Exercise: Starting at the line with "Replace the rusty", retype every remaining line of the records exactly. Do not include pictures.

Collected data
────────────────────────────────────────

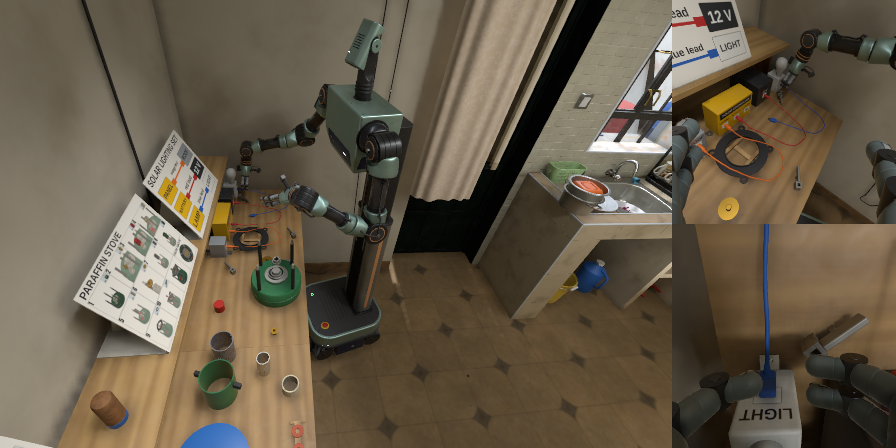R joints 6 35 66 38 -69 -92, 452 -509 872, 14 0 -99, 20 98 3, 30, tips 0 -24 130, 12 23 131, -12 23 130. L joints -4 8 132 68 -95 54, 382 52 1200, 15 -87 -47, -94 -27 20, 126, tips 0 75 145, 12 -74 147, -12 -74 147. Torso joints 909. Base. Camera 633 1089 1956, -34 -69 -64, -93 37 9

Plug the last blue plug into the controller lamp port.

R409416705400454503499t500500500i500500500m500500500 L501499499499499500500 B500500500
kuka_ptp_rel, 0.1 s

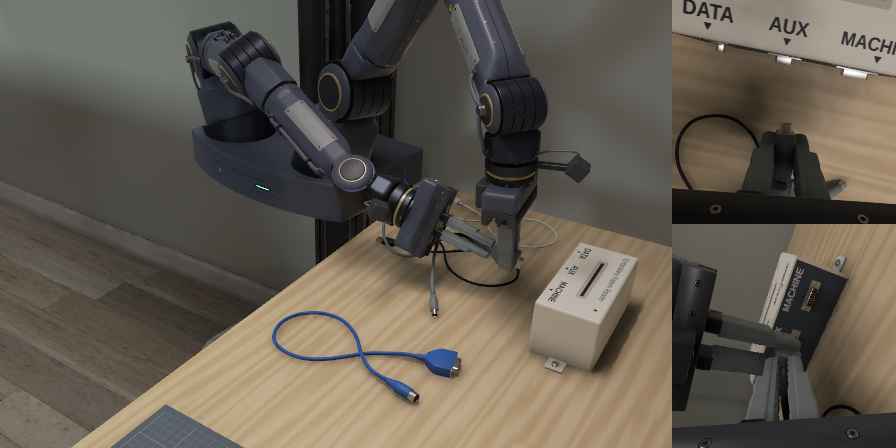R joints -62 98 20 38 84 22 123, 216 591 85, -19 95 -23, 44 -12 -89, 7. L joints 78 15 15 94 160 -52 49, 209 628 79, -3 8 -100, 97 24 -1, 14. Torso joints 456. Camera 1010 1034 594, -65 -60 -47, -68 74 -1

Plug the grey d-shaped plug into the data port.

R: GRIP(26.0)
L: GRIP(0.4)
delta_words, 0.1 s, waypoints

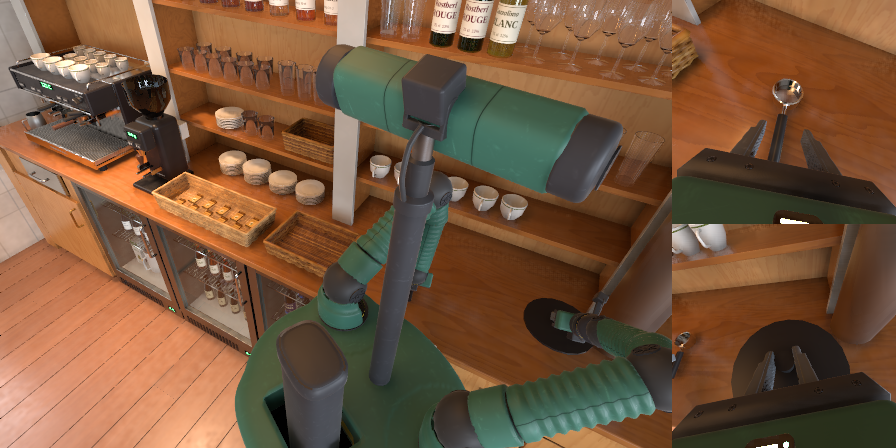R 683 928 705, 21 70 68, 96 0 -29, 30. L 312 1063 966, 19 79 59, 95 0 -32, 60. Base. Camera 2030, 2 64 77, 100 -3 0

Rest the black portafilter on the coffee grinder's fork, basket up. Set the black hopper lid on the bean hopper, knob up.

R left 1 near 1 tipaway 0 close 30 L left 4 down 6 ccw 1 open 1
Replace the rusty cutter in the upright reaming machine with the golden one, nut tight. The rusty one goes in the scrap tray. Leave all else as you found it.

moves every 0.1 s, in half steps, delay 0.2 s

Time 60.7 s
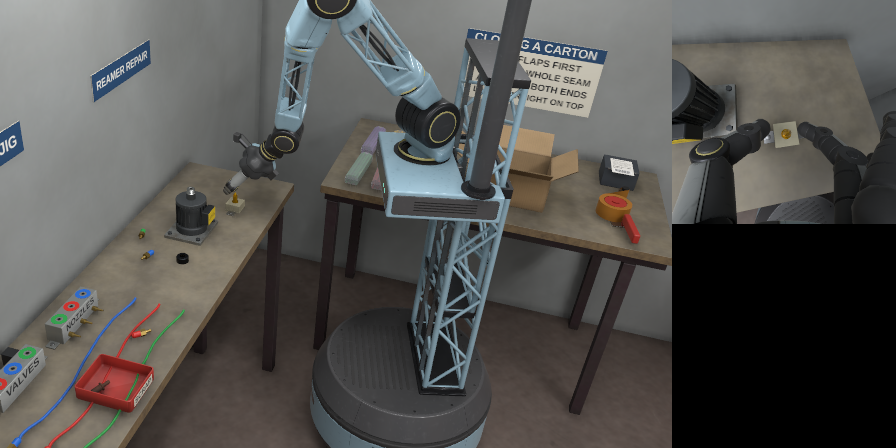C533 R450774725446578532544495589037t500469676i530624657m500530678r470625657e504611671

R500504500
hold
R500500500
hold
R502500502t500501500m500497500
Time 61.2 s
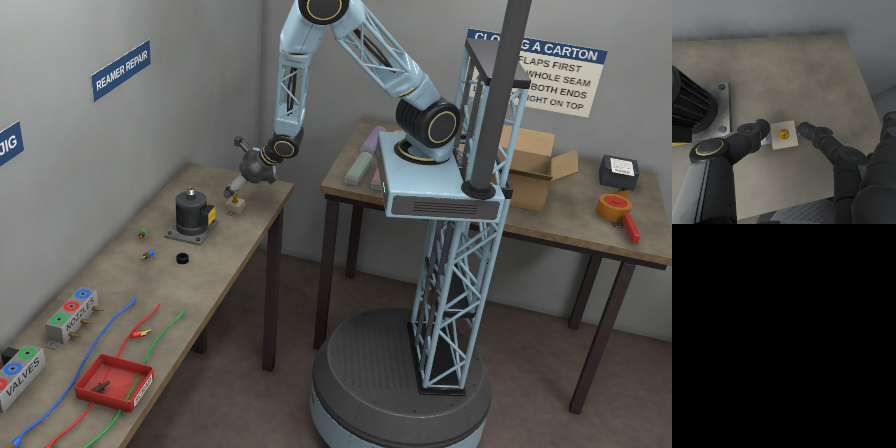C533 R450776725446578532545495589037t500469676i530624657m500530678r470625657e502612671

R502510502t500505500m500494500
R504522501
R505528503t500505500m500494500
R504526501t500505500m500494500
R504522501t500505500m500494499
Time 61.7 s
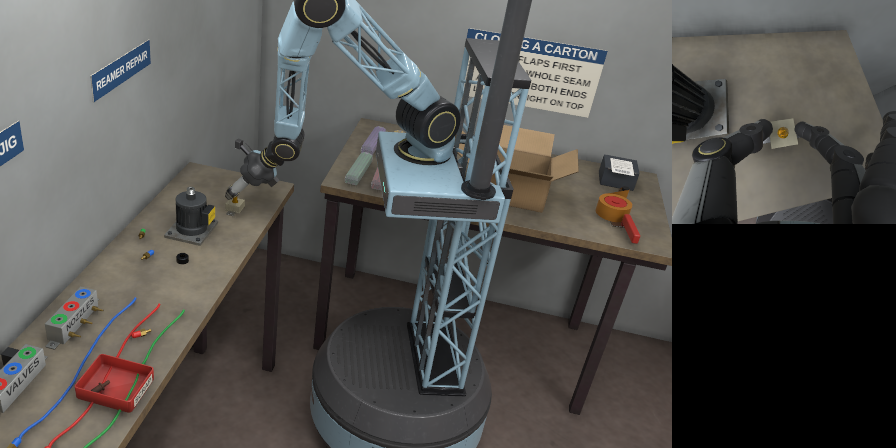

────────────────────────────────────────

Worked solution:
Replace the rusty cutter in the upright reaming machine with the golden one, nut tight. The rusty one goes in the scrap tray. Leave all else as you found it.

moves every 0.1 s, in half steps, delay 0.2 s

Time 60.7 s
C533 R450774725446578532544495589037t500469676i530624657m500530678r470625657e504611671

R500504500
hold
R500500500
hold
R502500502t500501500m500497500
Time 61.2 s
C533 R450776725446578532545495589037t500469676i530624657m500530678r470625657e502612671

R502510502t500505500m500494500
R504522501
R505528503t500505500m500494500
R504526501t500505500m500494500
R504522501t500505500m500494499
Time 61.7 s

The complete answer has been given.